When the primary eigenvalue is much larger than the second and third eigenvalues, anisotropy measures such as FA and RA will be high, indicating a preferred direction of diffusion. This corresponds to a prolate (cigar) shape of the diffusion ellipsoid (Fig 4, right column), with the preferred direction of diffusion indicated by the long axis of the ellipsoid or, equivalently, by the primary eigenvector of the tensor. In the brain, prolate diffusion within a voxel usually indicates a single coherently organized white matter fiber bundle, with the axonal orientation coincident with the primary eigenvector. FA has become by far the most widely used measure of anisotropy in the DTI literature, and its value varies from zero, in the case of isotropic diffusion, up to a maximum of 1, indicating perfectly linear diffusion occurring only along the primary eigenvector. The fiber orientation information inherent in the primary eigenvector can be visualized on 2D images by assigning a color to each of 3 mutually orthogonal axes,84 typically red to left-right, green to anteroposterior, and blue to up-down (Fig 5, bottom right).
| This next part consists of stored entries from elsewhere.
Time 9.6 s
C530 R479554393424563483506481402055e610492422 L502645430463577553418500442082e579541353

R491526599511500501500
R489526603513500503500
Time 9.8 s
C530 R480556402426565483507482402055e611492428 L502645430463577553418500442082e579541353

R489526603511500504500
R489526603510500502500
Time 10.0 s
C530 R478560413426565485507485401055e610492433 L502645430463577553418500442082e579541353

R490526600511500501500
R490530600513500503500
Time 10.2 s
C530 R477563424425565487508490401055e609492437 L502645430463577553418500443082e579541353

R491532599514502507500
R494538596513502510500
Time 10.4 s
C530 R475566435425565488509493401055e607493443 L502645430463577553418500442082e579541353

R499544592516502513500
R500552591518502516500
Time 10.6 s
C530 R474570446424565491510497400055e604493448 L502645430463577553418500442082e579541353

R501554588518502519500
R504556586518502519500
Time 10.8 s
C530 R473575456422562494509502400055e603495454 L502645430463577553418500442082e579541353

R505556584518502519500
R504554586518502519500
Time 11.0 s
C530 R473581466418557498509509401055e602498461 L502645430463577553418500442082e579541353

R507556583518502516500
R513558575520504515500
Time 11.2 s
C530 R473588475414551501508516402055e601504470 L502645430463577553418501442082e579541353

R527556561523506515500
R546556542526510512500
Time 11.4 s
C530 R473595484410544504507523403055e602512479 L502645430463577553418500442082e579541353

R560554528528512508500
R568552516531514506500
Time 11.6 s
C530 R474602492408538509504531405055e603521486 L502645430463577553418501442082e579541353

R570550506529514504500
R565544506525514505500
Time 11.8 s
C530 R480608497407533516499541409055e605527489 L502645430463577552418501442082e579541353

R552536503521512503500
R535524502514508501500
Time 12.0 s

DTI Fiber Tracking: Methodology

The objective of DTI fiber tracking is to determine intervoxel connectivity on the basis of the anisotropic diffusion of water.3436, 85, 86 The clinical and scientific utility of DTI fiber tracking is found in both the localization and the quantitative assessment of specific neuronal pathways, as applied to basic neuroscience,87 cognitive neuroscience,88, 89 and diagnostic neuroradiology.9092 In each brain voxel, the dominant direction of axonal tracts can be assumed to be parallel to the primary eigenvector of the diffusion tensor. Fiber tracking uses the diffusion tensor of each voxel to follow an axonal tract in 3D from voxel to voxel through the human brain. Because DTI provides only microstructural information at relatively low spatial resolution, DTI fiber tracking is often combined with functional and/or higher resolution anatomic information to delineate specific pathways.34, 91, 93 In this way, 3D DTI tractography has opened up a whole new dimension to the ability to depict human neuroanatomy noninvasively. This new anatomic connectivity information has been summarized in review articles,94, 95 as well as presented in a book-length DTI atlas.96

DTI fiber tracking algorithms can be divided into deterministic and probabilistic methods. Fiber assignment by continuous tracking (FACT) is a deterministic method, which initiates fiber trajectories from user-defined voxels (Fig 6).35 Fiber trajectories, also known as “streamlines”, follow the primary eigenvector from voxel to voxel in 3 dimensions. When the fiber trajectory reaches the edge of the voxel, the direction of the trajectory is changed to match the primary eigenvector of the next voxel. Constraints on the maximum turning angle of the streamline between voxels and on the minimum FA within a voxel for propagation of the streamline can be applied to contain the fiber tracks to regions of the brain where the diffusion tensor model realistically represents the white matter pathways. Figure 7 shows how user-defined regions of interest, based on prior anatomic knowledge, can be used to restrict fiber tracks to the corticospinal tract.34 This multiple region-of-interest technique for isolating anatomically specific fiber pathways by using DTI tractography has been called “virtual dissection”.97

Fig 6.

Fig 6.

Schematic demonstrating the FACT algorithm. Arrows represent primary eigenvectors in each voxel. Red lines are FACT trajectories.

Fig 7.

Fig 7.

Multiple regions of interest are used with the FACT algorithm to delineate the corticospinal tract. Left: Fiber tracks (red) are generated from a region drawn in the cerebral peduncle (yellow voxels). Middle: Streamlines also passing through a region drawn in the posterior limb of the internal capsule (green voxels) are retained. Right: The final set of streamlines most closely corresponding to the corticospinal tract passes through the centrum semiovale (blue) in addition to the internal capsule and cerebral peduncle regions.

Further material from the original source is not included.